Fazıl'ın çalışma odasından bir çığlık koptu.
- Çalışıyor! (Dışarı fırladı, gülüyordu.) Başardık, çalışıyor!
Ender: Yoksa ?
Fazıl: Evet! Zırhta çalışıyor silahta! Hem de düşündüğümden çok daha güçlü!
Ender: Ama, reçetedeki malzemelerin günümüzde bulunamayacağını söylemiştin.
Fazıl: Evet, yerlerine başka malzemeler kullandık. Ekrem çok yardımcı oldu, o olmasa yapamazdım.
Ekrem: (Utandı.) Estağrufullah.
Ender: Bir yıldır ilk defa güldüğünü gördüm.
Asım Bey: Maymun'da bir şey söylemedi. Haydi kutlama yapalım!
Fazıl: (Ekrem anlayamadı, şaşırdı. Fazıl toparlamaya çalıştı.) Ah şu saçma şakaların da olmasa!
Ender: Kutlama zamanı !
Kapı açıldı, gelen Abdulkadir'di.
Furkan: Oh be, sonunda bıraktılar demek!
Abdulkadir: (Üstü başı kan lekesiyle dolu, yüzünde morluk ve yaralar var.) Seni #@!?! (Fazıl'ın üstüne atladı, onu düşürdü. Yumruklamaya başladı. Furkan Abdulkadir'i tutup çekti. Zor tutuyordu. Korcan da yardım etti. Ender ve Ekrem Fazıl'ı ayağa kaldırdı.) Nasıl bana tuzak kurarsın ha!
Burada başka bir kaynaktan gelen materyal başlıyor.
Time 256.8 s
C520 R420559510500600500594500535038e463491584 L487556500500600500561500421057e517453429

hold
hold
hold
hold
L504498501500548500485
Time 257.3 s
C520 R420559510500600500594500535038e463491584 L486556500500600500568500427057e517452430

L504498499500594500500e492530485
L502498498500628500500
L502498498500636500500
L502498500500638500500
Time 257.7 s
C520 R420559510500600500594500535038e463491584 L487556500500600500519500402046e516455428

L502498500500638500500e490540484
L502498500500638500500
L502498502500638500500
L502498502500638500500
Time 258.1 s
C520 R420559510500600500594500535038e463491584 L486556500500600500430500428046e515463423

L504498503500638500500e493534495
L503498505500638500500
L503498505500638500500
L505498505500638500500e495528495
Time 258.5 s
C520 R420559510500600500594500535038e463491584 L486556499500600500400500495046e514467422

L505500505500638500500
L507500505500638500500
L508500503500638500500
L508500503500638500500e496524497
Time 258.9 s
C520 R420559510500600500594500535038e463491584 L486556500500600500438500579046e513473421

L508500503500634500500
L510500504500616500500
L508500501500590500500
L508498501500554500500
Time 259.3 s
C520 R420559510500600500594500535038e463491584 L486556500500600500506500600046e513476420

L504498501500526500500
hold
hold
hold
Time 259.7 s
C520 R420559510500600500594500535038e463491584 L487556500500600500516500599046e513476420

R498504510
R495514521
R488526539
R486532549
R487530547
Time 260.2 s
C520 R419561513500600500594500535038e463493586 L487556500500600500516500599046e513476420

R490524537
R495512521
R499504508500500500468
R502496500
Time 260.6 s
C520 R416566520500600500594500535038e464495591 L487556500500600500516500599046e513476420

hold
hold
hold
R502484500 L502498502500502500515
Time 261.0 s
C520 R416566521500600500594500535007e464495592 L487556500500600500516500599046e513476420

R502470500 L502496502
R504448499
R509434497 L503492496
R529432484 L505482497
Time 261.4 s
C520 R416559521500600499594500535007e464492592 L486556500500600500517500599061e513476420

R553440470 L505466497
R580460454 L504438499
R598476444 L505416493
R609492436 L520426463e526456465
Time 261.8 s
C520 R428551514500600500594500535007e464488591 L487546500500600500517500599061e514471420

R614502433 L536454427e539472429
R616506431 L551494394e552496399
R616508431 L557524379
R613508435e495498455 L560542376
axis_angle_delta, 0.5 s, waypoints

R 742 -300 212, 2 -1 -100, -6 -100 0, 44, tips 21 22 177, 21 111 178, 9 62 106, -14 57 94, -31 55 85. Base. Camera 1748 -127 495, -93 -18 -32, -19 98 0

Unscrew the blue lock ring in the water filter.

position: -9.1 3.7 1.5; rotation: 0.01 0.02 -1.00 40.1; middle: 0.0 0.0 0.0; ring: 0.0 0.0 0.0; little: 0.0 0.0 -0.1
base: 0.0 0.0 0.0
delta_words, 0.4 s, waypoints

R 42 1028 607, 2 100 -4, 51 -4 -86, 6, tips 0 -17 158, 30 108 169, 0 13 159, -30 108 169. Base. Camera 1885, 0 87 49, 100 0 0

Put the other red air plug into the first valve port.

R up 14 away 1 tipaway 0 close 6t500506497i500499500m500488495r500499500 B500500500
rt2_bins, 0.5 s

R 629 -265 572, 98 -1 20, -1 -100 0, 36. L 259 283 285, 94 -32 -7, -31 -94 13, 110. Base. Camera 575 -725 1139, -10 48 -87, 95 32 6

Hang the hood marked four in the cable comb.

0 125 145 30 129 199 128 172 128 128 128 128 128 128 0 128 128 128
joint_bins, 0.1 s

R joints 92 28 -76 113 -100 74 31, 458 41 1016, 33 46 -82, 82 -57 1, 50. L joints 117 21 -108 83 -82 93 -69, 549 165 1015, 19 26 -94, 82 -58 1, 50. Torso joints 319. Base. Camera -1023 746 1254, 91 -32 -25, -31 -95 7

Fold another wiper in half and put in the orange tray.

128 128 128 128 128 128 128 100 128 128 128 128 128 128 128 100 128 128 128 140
Fazıl: Üzgünüm dostum böyle olmalıydı. Yoksa reçeteleri alamazdık.
Abdulkadir: Ulan dayak manyağı yaptı adamlar beni. Gizit Klanı'ndanım diyorum salmıyor şerefsizler. Delirecektim, aklımı yitirecektim!
Ekrem: Gizit Klanı mı ?
Abdulkadir: Evet ya Gizit Klanı. Bizim devletle falan alakamız yok oğlum. Bu it sana yalan söyledi! Biz devletin düşmanıyız! 1 yıl önce Domuz'a düzenlendiği söylenen suikast vardı ya... Onu biz yaptık! Bize terörist diyorlar be!
Ekrem şaşkınlığını gizleyemedi. Dışarı çıktı. Ardından Fazıl. Abdulkadir Fazıl'ın arkasından tükürdü. Hasan:
- Yaptığını beğendin mi ?
- (Durdu, sakinleşti.)Haklısın, bir an kendimi kaybettim. Tükürmemeliydim, o fazla oldu.
- Sınav mısın lan sen ?
- (Anlamadı.) Ne ? Ne oldu ? Tükürmem iyi mi oldu ne demek istiyorsun anlamadım.
Gece yarısı olmuştu. Duvarvayın son seferiydi. Ekrem duvarvaya bindi, ardından da Fazıl. İçerde sadece ikisi vardı.
- Nereye gidiyorsun ?
- Sizi ihbar edeceğim.
- Bak, sakin ol.
- Siz teröristsiniz! Sakin olmak mı ?
- Hayır, bunlar yalan. Biz terörist değiliz.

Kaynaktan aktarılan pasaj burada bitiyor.